Com força, escorreguei dos braços de Legolas, e respirando fundo pedi com as mãos que parasse.
– Você é o único que me despertou isso. – confessei, deixando minhas lágrimas caírem. Meu corpo reclamou uma dor antes inexistente. – E eu admito que amo ter essas sensações que você me proporciona. Mas não vê? É errado. Nossos pais se entregaram a uma paixão enlouquecedora como essa, e agora olha como estão? Nunca imaginei que Thranduil fosse comer na palma das mãos de uma humana! E ele ainda não percebeu isso, mas mamãe é a única que poderia acabar com sua vida de maneira humilhante, e ele ainda se sentiria culpado e se rastejaria aos pés dela.
– Não nego que isso é real. Mas é a vida deles, não a nossa! – Legolas voltara com sua dura expressão. – Podemos fazer diferente. Podemos viver esse amor da maneira que quisermos. Seremos felizes, seremos livres. Eu juro a você.
Suspirei e tentei não cair na tentação das promessas do príncipe. Aquela conversa já estava mais do que cansativa para mim.
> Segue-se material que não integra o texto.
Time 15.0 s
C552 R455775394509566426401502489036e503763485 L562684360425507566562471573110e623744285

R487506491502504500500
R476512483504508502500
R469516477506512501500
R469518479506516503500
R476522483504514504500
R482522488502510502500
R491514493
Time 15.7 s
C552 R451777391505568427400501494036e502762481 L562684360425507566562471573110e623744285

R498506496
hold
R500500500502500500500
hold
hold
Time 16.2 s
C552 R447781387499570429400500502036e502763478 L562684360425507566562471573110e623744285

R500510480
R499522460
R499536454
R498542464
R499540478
Nosso romance deveria acabar por aqui, e ser esquecido por todo resto de nossas vidas para o nosso bem e para a liberdade dele.
– Não entendeu ainda que lhe entreguei meu coração? – Legolas recorreu a pena.
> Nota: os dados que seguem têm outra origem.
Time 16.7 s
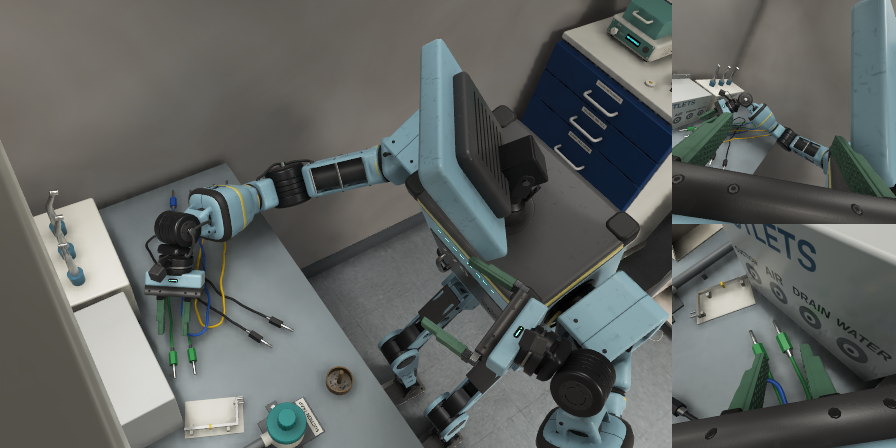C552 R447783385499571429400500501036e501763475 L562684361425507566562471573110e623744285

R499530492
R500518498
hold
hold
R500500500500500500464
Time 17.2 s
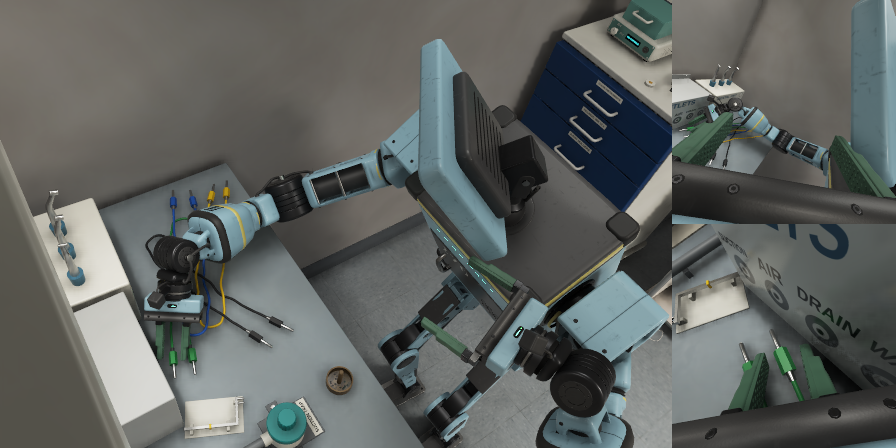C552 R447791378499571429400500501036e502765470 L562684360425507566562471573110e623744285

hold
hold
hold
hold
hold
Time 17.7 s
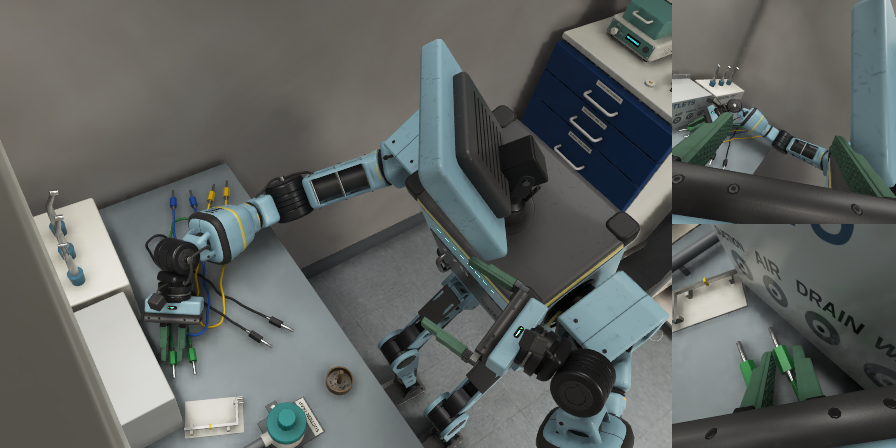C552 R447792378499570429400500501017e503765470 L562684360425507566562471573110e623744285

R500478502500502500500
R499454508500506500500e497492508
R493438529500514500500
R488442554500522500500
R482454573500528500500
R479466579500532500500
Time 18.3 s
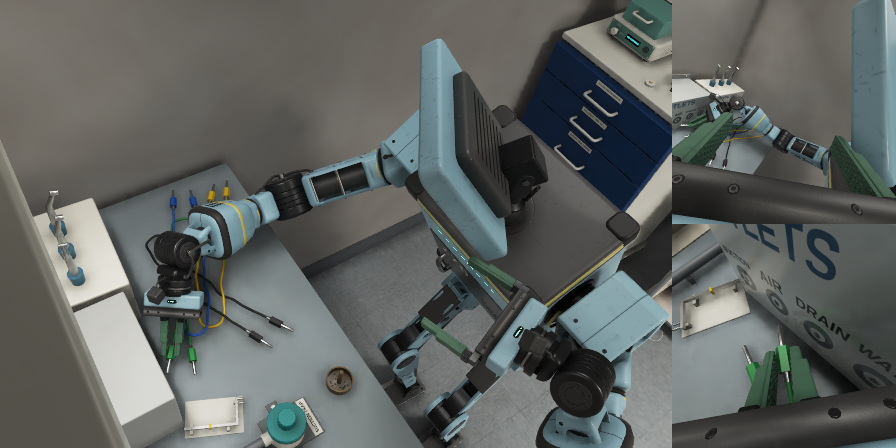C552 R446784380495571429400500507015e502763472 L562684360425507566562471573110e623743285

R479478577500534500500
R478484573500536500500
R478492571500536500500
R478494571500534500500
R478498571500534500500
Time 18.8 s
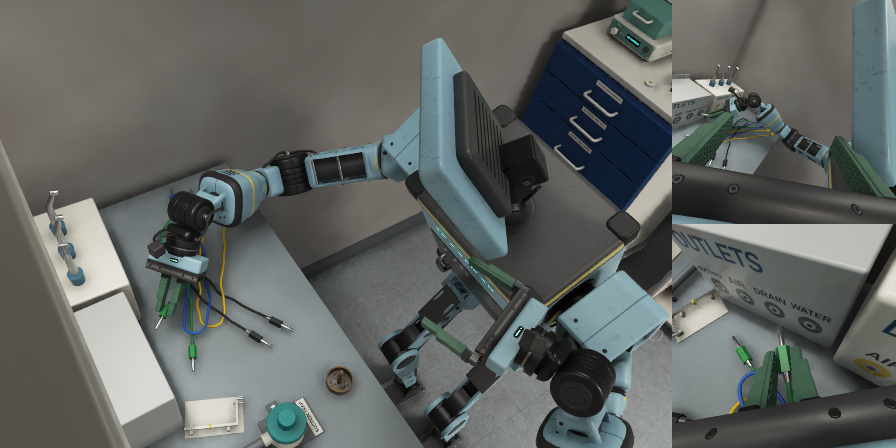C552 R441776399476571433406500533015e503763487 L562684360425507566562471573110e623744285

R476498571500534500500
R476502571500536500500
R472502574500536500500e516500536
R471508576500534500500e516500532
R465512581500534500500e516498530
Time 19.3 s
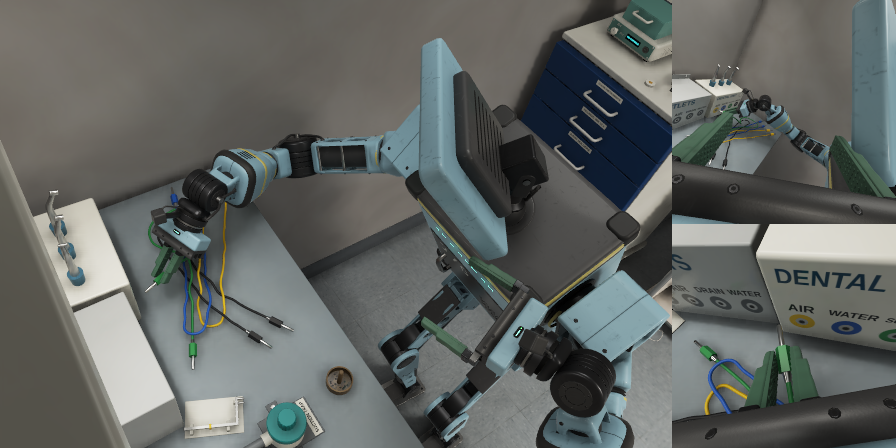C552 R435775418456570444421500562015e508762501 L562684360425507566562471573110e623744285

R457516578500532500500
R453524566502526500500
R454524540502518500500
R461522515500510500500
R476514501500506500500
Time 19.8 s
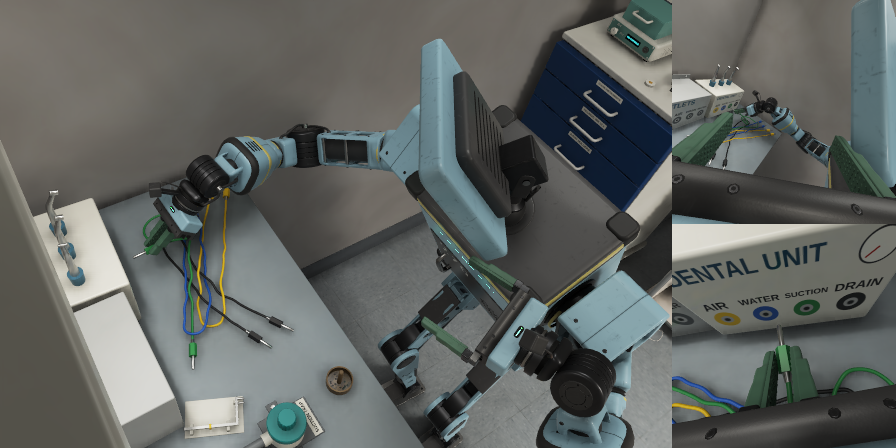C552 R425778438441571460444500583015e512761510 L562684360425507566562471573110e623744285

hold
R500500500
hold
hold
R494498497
Caminhei até a porta, e mais uma vez encarei o príncipe em busca de um adeus.
– Não deveria ter feito isso. – respondi, quase engasgando em meu próprio choro. – Vou embora com Runel. Eu o amo muito e seremos felizes. – Menti. Depois de tudo o que tive com Legolas, era óbvio que meus sentimentos por Runel não chegavam ao mesmo ponto. Era realmente algo fraternal.
– Você não pode ir! – Legolas disse com um ar de superioridade na voz. – Eu ordeno que fique!
O príncipe pegou-me pelo braço, apertando-o com toda a sua força, carregando-me de volta para o quarto enquanto sua expressão mudara-se mais uma vez. Senti certo medo, mas aquele sentimento não era justificado. Eu sabia lidar com Legolas assim como minha mãe sabia lidar com o rei, e agora via o porquê de ser exatamente como ela. A prática de lidar com a realeza arrogante estava no sangue, aparentemente.
– Você é exatamente como seu pai. Não aceita o fim, não sabe quando parar. – Respondi, deixando-me levar por ele, tendo plena certeza no tamanho do impacto que aquelas palavras produziriam.
Legolas, então, soltou-me. Percebeu que fora longe demais naquele momento e, chocado com minha declaração ele saiu do quarto antes mesmo de mim em passos muito largos que me fizeram perdê-lo de vista rapidamente.
Sai do quarto também, fechando a porta delicadamente, tendo a esperança de que ninguém ali perto tivesse ouvido nada do que aconteceu. Meus olhos já não aguentavam mais jorrar tantas lágrimas, porém, mais uma vez naquele dia elas desceram aos montes, pesadas e contínuas, derretendo em minha face o desespero e a tristeza que fora amar alguém tão erroneamente.
Deixei meu corpo recostar-se na porta enquanto sentia meu rosto e busto receberem toda a angústia que se apoderou de meu peito naquele instante.